= Erica Plambeck =

American operations researcher

Erica L. Plambeck is an American operations researcher specializing in supply chain management and environmental sustainability. She is Charles A. Holloway Professor of Operations, Information & Technology in the Stanford Graduate School of Business, professor in the Stanford University Department of Civil & Environmental Engineering, senior fellow in the Stanford Woods Institute for the Environment, and the 2022–2023 Dhirubhai Ambani Faculty Fellow in Entrepreneurship at Stanford University.

==Education and career==
Plambeck majored in industrial engineering and mathematics at the University of Wisconsin–Madison, graduating in 1994. After traveling to England as a Marshall Scholar and earning a master's degree in management studies at the University of Cambridge and a diploma in economics at the London School of Economics, she returned to the US for doctoral study in engineering economic systems and operations research at Stanford University, where she completed her Ph.D. in 2000. Her dissertation, Dynamic Incentive Problems in Operations Management, was jointly supervised by Stefanos Zenios and Stephen M. Robinson.

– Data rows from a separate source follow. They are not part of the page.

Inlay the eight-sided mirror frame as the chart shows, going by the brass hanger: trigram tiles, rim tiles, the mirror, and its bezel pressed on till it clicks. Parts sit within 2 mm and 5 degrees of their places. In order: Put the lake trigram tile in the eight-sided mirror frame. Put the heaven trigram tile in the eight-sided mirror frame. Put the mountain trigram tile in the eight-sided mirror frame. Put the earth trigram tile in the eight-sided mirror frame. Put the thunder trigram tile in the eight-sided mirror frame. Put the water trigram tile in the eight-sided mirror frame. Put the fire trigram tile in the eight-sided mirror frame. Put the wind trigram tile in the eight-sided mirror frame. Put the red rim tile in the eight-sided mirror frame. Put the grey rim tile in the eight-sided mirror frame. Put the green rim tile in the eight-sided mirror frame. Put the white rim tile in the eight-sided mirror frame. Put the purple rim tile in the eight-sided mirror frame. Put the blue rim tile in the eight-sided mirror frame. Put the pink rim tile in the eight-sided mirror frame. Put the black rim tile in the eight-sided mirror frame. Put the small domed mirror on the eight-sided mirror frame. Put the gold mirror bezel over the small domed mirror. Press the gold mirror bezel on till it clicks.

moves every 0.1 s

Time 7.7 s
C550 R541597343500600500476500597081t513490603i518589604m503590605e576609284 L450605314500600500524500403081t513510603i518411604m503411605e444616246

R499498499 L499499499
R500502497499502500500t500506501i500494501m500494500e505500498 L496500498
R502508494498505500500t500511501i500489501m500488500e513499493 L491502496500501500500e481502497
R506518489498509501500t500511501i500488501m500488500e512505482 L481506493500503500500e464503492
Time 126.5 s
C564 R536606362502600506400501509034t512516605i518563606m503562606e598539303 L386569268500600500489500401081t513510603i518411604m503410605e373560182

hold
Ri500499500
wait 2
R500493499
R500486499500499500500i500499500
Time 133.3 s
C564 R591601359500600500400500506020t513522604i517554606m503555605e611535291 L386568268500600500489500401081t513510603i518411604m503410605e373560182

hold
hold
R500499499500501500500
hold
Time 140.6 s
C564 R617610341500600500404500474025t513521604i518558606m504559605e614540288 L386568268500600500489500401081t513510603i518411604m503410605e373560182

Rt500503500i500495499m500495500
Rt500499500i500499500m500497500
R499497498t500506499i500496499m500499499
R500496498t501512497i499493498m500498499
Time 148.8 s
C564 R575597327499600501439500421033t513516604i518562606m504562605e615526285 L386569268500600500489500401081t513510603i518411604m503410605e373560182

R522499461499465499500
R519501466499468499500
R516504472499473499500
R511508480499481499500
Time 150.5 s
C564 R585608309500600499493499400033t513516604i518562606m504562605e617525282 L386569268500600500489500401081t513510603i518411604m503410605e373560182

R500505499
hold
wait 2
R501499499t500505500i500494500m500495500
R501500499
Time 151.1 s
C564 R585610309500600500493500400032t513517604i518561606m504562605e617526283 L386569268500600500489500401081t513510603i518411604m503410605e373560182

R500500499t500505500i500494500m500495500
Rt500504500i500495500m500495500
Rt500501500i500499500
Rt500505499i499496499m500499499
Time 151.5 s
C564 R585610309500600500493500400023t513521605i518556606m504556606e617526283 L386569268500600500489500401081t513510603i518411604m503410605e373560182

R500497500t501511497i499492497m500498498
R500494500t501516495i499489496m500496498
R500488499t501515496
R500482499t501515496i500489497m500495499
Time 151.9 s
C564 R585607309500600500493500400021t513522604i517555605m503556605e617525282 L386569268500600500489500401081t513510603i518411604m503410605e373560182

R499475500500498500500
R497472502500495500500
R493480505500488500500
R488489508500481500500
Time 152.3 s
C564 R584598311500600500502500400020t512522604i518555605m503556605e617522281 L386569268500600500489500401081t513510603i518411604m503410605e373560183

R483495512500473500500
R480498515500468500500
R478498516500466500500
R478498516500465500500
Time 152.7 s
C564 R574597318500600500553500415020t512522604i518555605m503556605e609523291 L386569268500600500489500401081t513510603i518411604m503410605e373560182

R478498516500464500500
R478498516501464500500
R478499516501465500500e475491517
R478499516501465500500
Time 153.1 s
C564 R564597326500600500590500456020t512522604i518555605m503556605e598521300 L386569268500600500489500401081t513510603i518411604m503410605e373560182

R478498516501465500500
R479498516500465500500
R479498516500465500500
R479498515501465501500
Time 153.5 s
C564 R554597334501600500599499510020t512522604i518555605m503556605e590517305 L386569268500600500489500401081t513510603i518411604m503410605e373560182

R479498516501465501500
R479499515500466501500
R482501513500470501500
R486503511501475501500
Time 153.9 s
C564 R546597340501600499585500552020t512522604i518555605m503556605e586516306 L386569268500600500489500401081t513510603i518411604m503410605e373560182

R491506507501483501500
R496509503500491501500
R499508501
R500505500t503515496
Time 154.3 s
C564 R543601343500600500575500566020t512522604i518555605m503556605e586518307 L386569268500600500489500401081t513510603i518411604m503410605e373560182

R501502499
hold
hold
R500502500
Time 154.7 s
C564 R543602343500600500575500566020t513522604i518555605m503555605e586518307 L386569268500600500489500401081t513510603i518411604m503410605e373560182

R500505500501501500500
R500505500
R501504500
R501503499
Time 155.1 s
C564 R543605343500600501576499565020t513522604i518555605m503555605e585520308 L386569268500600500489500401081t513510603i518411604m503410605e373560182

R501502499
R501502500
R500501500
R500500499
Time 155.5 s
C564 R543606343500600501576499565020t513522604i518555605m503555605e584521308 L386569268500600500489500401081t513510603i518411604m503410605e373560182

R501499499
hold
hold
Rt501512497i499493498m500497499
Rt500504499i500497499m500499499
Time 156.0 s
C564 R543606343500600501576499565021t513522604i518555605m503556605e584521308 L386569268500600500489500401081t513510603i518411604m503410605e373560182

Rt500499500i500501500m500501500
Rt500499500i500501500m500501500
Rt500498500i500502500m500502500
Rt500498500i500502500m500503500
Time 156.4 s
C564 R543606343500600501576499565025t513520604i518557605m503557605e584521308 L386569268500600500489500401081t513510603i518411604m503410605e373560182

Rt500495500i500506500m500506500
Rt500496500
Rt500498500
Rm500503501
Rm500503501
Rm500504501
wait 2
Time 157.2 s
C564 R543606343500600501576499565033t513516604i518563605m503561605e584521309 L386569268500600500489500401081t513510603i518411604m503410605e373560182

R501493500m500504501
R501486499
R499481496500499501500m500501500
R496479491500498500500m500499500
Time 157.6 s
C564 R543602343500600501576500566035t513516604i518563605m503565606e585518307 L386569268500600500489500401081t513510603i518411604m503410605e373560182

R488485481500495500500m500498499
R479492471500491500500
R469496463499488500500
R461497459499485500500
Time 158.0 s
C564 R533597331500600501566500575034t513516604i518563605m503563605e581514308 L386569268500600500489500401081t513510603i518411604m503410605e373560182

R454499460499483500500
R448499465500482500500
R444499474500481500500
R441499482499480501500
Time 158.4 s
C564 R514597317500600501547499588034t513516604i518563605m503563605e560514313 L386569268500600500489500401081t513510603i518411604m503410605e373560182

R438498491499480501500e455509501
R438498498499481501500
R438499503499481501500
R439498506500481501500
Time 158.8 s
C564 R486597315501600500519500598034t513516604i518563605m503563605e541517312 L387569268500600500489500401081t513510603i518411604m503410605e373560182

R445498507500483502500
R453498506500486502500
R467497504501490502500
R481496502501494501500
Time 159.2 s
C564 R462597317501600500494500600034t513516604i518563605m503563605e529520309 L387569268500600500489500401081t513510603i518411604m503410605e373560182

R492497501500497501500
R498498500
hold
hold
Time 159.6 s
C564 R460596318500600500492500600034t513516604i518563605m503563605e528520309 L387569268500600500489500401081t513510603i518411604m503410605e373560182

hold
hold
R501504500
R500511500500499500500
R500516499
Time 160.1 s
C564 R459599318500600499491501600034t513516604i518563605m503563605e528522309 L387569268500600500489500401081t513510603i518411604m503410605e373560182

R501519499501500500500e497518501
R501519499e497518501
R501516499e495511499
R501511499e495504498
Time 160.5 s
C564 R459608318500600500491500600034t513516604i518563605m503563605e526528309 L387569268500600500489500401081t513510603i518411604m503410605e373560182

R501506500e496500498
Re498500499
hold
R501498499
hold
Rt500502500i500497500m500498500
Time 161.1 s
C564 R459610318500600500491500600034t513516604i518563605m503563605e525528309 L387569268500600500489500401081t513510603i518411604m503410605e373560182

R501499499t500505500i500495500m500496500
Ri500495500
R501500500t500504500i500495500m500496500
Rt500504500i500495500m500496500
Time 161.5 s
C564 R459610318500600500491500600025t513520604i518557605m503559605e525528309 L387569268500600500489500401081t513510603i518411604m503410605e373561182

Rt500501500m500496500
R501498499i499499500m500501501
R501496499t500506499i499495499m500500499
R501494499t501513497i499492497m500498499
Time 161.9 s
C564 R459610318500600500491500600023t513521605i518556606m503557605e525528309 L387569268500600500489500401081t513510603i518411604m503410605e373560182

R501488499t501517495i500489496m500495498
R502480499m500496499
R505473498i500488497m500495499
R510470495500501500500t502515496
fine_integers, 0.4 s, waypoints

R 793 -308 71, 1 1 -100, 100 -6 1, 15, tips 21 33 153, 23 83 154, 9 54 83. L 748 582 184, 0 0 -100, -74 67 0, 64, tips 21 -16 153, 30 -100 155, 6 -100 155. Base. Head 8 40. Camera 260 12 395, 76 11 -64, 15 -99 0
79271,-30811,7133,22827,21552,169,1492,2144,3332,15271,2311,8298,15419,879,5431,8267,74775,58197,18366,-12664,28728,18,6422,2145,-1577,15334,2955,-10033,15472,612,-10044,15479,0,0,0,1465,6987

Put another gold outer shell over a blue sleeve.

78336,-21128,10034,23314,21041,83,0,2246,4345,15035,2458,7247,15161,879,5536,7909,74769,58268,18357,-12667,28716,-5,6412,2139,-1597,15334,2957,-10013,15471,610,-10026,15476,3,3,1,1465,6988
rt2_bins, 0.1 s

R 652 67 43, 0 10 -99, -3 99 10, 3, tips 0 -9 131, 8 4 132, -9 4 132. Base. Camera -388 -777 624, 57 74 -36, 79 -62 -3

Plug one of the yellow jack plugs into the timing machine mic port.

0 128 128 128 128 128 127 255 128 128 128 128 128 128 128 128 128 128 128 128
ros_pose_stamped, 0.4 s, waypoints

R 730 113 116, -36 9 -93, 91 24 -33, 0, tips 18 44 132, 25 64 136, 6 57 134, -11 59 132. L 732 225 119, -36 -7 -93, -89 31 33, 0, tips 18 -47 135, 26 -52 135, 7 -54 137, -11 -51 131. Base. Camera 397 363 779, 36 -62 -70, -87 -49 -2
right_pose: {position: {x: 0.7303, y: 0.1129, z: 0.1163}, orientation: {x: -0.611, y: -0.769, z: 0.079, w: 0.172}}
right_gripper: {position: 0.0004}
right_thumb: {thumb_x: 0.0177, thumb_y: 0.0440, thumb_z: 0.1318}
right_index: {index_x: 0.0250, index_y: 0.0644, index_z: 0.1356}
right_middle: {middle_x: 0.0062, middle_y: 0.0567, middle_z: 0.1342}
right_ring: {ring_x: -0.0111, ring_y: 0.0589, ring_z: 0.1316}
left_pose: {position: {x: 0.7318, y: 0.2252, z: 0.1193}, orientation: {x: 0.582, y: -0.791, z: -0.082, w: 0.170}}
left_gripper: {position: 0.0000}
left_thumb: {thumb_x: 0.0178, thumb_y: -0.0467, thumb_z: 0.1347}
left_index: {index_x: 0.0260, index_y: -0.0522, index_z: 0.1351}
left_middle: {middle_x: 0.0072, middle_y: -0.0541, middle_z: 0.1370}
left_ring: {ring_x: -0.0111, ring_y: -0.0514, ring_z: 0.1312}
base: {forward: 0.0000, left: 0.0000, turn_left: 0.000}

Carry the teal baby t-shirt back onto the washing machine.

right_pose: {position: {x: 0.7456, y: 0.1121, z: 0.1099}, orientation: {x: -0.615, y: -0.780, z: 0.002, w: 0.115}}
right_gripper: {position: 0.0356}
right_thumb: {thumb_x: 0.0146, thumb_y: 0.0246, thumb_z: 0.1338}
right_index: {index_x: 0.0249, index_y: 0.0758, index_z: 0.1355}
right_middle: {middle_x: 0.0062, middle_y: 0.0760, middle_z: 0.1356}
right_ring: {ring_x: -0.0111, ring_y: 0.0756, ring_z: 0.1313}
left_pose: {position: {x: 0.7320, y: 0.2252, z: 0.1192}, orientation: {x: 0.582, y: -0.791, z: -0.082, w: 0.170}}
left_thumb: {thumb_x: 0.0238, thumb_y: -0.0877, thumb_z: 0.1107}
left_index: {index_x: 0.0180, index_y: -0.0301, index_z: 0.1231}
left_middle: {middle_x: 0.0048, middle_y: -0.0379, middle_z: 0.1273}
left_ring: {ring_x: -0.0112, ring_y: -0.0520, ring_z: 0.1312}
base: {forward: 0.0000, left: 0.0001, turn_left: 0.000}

She became an assistant professor in the Stanford Graduate School of Business in 2000, affiliated with its program in Operations, Information & Technology. There, she became a full professor in 2005, was named Walter Kenneth Kilpatrick Professor in 2010, and was named Charles A. Holloway Professor in 2015. She also holds an affiliation as professor in Stanford's Department of Civil & Environmental Engineering, part of both the Stanford University School of Engineering and Stanford Doerr School of Sustainability.

==Recognition==
Plambeck was a 2003 recipient of the Presidential Early Career Award for Scientists and Engineers, "for applying innovative approaches to optimize real-time information for industrial issues such as movement in the supply chain, and dynamic control of pricing and production". The Aspen Institute gave Plambeck a Faculty Pioneer Award in 2005.